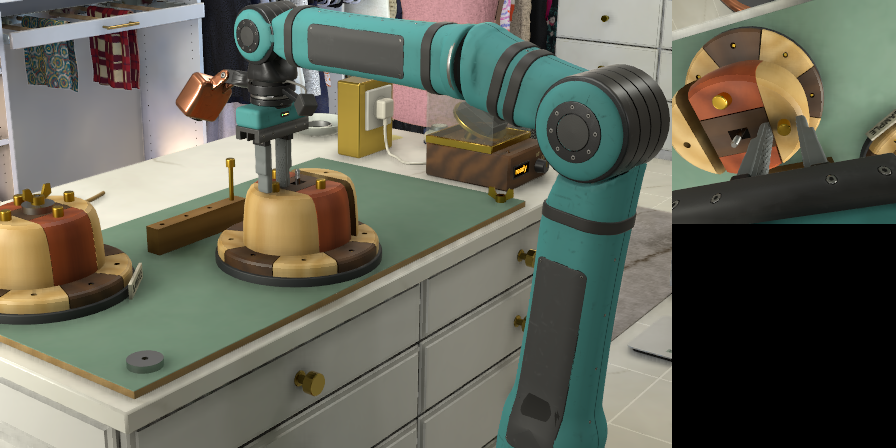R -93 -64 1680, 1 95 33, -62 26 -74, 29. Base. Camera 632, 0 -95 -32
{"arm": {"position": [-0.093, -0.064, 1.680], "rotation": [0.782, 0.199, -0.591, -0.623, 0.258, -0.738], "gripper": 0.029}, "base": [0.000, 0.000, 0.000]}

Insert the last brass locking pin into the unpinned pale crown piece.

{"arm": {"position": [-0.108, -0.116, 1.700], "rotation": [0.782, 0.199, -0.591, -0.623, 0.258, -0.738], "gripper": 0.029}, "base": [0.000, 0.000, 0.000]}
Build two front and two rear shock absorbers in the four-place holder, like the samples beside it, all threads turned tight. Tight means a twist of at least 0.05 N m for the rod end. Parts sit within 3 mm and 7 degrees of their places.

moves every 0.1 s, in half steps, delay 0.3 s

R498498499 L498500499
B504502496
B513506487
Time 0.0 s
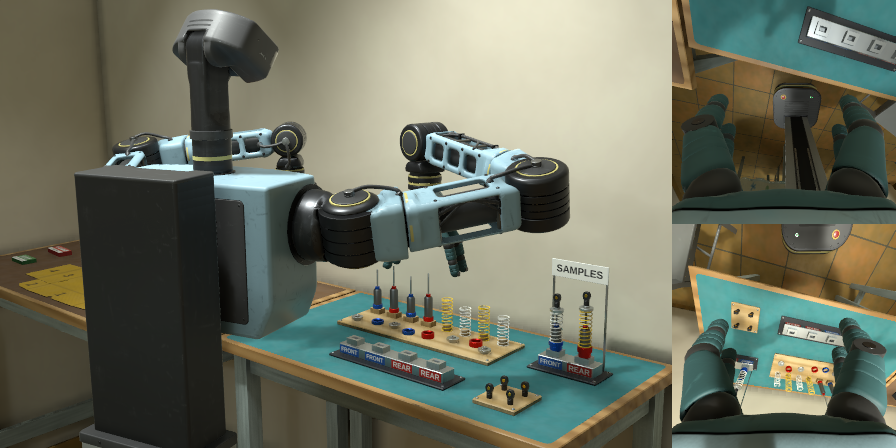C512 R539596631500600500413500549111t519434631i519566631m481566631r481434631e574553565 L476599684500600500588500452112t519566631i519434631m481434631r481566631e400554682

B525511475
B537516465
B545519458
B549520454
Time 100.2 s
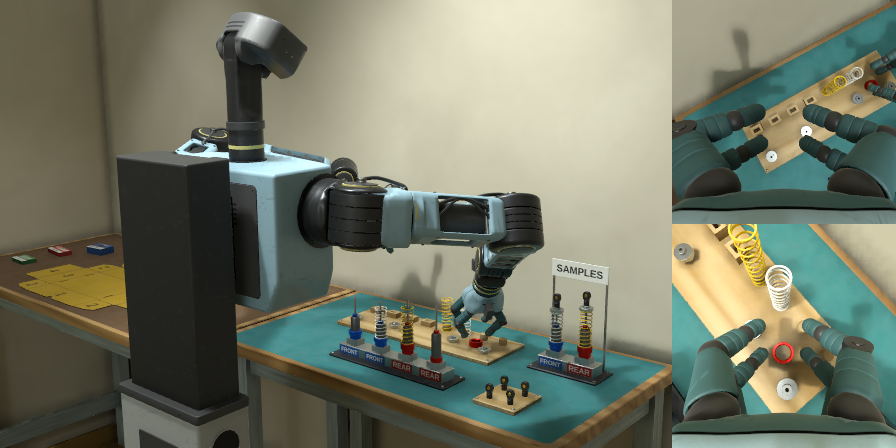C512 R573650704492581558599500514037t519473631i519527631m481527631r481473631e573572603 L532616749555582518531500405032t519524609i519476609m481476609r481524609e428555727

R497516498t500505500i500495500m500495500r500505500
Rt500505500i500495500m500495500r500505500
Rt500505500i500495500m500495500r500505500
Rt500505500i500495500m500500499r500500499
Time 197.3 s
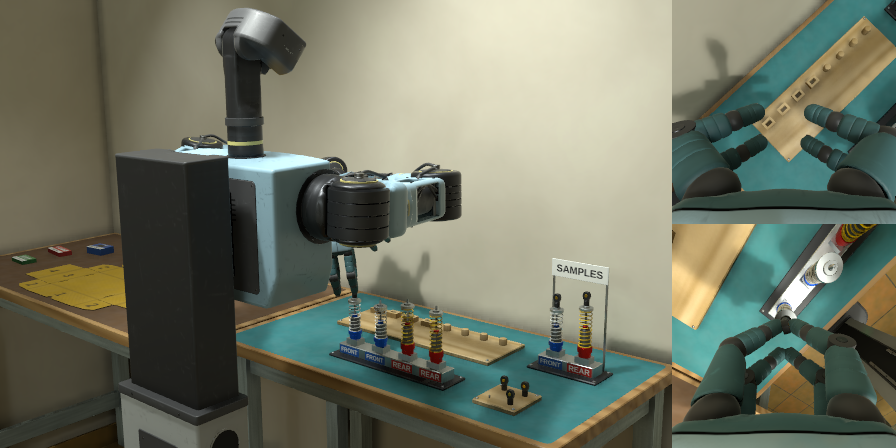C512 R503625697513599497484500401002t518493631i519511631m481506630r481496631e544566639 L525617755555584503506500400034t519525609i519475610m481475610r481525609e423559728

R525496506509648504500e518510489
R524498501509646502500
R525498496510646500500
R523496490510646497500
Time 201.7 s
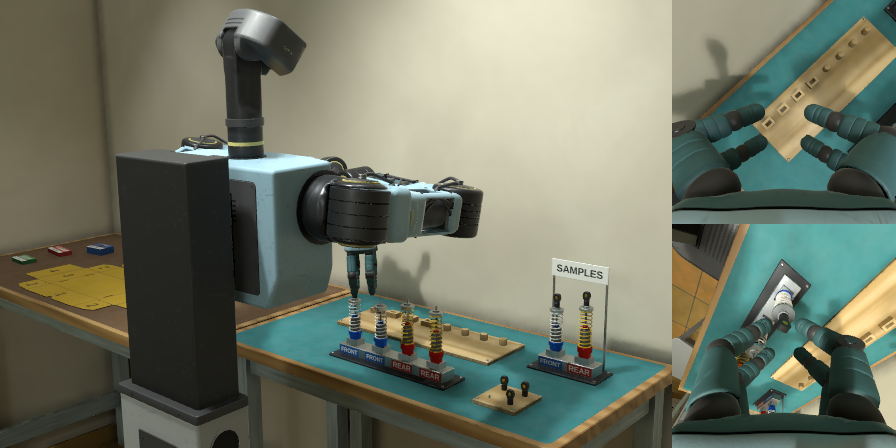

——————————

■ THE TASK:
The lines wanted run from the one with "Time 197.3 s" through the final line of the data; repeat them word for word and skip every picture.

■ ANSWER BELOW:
Time 197.3 s
C512 R503625697513599497484500401002t518493631i519511631m481506630r481496631e544566639 L525617755555584503506500400034t519525609i519475610m481475610r481525609e423559728

R525496506509648504500e518510489
R524498501509646502500
R525498496510646500500
R523496490510646497500
Time 201.7 s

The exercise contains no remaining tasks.